The Sock 'Em, Bust 'Em Board Because that's our custom

Let’s step lightly here

(I think you can exhale. Much more detail and definitive confirmations coming on the website soon).

Though it appears extraordinarily likely WVU is headed to the Big 12, let’s allow ourselves an honest moment: Nothing is definitive until the press conference is over — and even then, I’d be inclined to exhale when the janitor puts the away the broom and turns out the lights. And pulls his key from the door and puts it in his pocket.

Nevertheless …

… let’s address a few things, beginning with this: It could implode. Applications and acceptances are nice, but conference moves are voluntary. The Big 12 could throw a Hail Mary and keep Missouri. Or Missouri could stay. There are a lot of elements and a lot of actors, and combined or individually someone or something might derail the aforementioned conclusion … as unlikely as that may see so late in this process. I was told both sides are prepping the announcement and the Big 12 and WVU will be smiling for cameras before long.

Let’s also admit this: This isn’t a surprise. There were rumblings about this for a while and rumors were a little stronger than just that. But at the root, this seemed feasible. I spoke to several people yesterday about this outcome and one made what I thought was a very good point: “There comes a point where people are putting quotes around logic.” Honestly, if Missouri leaves for the Big 12, what is the Big 12 going do to? It’s going to add. From where? The Big East. Who’s most  attractive and eligible in the Big East? WVU (and  Louisville). Little kids could connect these dots with finger paint.

Missouri remains a wild card here, but every available indication says the Tigers are out and heading to the SEC. Missouri’s chancellor, Ringling Bros. and Barnum & Brady Deaton, left a meeting of the Big 12’s board of directors Monday night and offered, without any context, “I wish them the best and all that, so we’ll see where that goes.”

The leader of the interminably nomadic Tigers might as well have channeled another glamor cat, gone all Grizabella and sang a song about his Memory. “I must wait for the sunrise, I must think of a new life, and I musn’t give in. When the dawn comes tonight will be a memory, too, and a new day will begin.”

That new day may come soon. Missouri is too far down the road to come back to the Big 12 and Deaton will act on his own schedule. The Big 12 will follow and I see almost no way WVU would have to pay more than $5 million because, seriously, who’s joining the league and doubling the exit fee? That dubious decision still blows my mind. So the Big East saved face and showed solidarity with a unanimous vote that was, in the end, completely hollow and served a pointless purpose for eight days.

Deaton might wait until the end of the World Series to make his move so the headlines are not shared, of gifted, to the St. Louis Cardinals. He might wait until the end of the world, too.

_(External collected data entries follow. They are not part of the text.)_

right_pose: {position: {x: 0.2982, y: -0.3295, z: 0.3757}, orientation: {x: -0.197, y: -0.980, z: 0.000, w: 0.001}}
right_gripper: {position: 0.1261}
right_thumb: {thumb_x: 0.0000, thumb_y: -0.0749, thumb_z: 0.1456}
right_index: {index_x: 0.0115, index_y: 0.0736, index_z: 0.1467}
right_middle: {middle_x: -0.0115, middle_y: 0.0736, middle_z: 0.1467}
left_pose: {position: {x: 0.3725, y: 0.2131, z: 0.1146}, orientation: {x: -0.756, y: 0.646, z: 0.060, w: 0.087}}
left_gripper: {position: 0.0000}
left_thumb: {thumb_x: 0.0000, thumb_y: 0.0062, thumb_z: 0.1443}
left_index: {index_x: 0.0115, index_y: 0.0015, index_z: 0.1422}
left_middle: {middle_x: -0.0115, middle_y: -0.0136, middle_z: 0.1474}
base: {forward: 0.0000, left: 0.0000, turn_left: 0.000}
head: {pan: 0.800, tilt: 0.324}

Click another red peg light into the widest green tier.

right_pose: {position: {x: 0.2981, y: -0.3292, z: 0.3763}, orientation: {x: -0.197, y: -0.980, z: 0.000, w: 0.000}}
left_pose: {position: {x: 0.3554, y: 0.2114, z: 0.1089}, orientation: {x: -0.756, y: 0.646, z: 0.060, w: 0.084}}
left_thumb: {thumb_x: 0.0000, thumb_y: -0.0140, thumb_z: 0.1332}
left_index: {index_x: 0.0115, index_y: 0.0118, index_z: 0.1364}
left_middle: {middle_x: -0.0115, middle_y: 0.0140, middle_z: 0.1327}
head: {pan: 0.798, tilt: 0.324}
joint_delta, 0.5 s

Either way, isn’t everyone who is invested in this kind of obsessed with Missouri, an athletic department that hasn’t inspired this kind interest on the football field or basketball court? Explain to me how that is bad for recruiting and marketing and plain old popularity.

There might be some chivalry in this boorish brotherhood of college conferences, too. Missouri plays Texas A&M Saturday and the SEC commissioner, Mike Slive, who has been above the board in all his actions, might actually be waiting until after that game so the event is about the Tigers and the Aggies and a college football game with the 12th Man, a swaying student section and kissing coeds in College Station, Texas.

Inconceivable, I know, but why add a sideshow to a circus?

This is a circus, a story with staying power and an appetite for information that cannot be satiated. Part of it is the pace and the prognosticators and part of it is those CATS in Columbia, Mo., that make us think, “Every streetlamp seems to beat a fatalistic warning. Someone mutters and the streetlamp gutters and soon it will be morning.”